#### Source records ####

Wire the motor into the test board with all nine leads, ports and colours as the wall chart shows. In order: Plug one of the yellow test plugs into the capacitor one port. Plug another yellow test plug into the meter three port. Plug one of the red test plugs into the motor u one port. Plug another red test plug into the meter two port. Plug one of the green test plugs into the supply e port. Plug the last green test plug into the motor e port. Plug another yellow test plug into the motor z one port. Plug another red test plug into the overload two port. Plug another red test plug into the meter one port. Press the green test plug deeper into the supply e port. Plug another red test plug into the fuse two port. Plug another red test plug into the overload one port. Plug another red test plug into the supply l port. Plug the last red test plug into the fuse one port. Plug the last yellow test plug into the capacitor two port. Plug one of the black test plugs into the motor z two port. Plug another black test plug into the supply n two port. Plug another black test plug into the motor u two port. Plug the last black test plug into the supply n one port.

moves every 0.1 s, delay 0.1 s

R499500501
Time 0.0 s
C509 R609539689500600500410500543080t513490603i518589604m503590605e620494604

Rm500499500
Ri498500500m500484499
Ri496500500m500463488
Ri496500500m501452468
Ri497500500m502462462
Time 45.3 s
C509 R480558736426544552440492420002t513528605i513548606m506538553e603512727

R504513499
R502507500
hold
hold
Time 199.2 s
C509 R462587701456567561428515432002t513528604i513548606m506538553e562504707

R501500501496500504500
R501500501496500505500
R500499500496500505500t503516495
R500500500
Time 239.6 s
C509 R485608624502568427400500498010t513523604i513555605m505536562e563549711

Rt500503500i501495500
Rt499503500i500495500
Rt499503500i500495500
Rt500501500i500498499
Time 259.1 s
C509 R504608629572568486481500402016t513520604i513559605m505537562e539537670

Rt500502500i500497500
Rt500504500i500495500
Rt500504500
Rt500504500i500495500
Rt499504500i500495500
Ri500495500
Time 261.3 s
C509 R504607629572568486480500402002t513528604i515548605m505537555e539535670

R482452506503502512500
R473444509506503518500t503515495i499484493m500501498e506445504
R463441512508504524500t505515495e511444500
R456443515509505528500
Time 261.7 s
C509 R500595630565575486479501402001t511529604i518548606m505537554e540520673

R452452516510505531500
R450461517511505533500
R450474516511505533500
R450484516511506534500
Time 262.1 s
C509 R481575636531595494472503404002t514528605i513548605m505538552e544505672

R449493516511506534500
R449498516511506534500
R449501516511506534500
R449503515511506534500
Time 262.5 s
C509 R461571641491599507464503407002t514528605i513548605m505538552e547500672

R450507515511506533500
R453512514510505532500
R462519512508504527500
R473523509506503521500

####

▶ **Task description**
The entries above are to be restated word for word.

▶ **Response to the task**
Wire the motor into the test board with all nine leads, ports and colours as the wall chart shows. In order: Plug one of the yellow test plugs into the capacitor one port. Plug another yellow test plug into the meter three port. Plug one of the red test plugs into the motor u one port. Plug another red test plug into the meter two port. Plug one of the green test plugs into the supply e port. Plug the last green test plug into the motor e port. Plug another yellow test plug into the motor z one port. Plug another red test plug into the overload two port. Plug another red test plug into the meter one port. Press the green test plug deeper into the supply e port. Plug another red test plug into the fuse two port. Plug another red test plug into the overload one port. Plug another red test plug into the supply l port. Plug the last red test plug into the fuse one port. Plug the last yellow test plug into the capacitor two port. Plug one of the black test plugs into the motor z two port. Plug another black test plug into the supply n two port. Plug another black test plug into the motor u two port. Plug the last black test plug into the supply n one port.

moves every 0.1 s, delay 0.1 s

R499500501
Time 0.0 s
C509 R609539689500600500410500543080t513490603i518589604m503590605e620494604

Rm500499500
Ri498500500m500484499
Ri496500500m500463488
Ri496500500m501452468
Ri497500500m502462462
Time 45.3 s
C509 R480558736426544552440492420002t513528605i513548606m506538553e603512727

R504513499
R502507500
hold
hold
Time 199.2 s
C509 R462587701456567561428515432002t513528604i513548606m506538553e562504707

R501500501496500504500
R501500501496500505500
R500499500496500505500t503516495
R500500500
Time 239.6 s
C509 R485608624502568427400500498010t513523604i513555605m505536562e563549711

Rt500503500i501495500
Rt499503500i500495500
Rt499503500i500495500
Rt500501500i500498499
Time 259.1 s
C509 R504608629572568486481500402016t513520604i513559605m505537562e539537670

Rt500502500i500497500
Rt500504500i500495500
Rt500504500
Rt500504500i500495500
Rt499504500i500495500
Ri500495500
Time 261.3 s
C509 R504607629572568486480500402002t513528604i515548605m505537555e539535670

R482452506503502512500
R473444509506503518500t503515495i499484493m500501498e506445504
R463441512508504524500t505515495e511444500
R456443515509505528500
Time 261.7 s
C509 R500595630565575486479501402001t511529604i518548606m505537554e540520673

R452452516510505531500
R450461517511505533500
R450474516511505533500
R450484516511506534500
Time 262.1 s
C509 R481575636531595494472503404002t514528605i513548605m505538552e544505672

R449493516511506534500
R449498516511506534500
R449501516511506534500
R449503515511506534500
Time 262.5 s
C509 R461571641491599507464503407002t514528605i513548605m505538552e547500672

R450507515511506533500
R453512514510505532500
R462519512508504527500
R473523509506503521500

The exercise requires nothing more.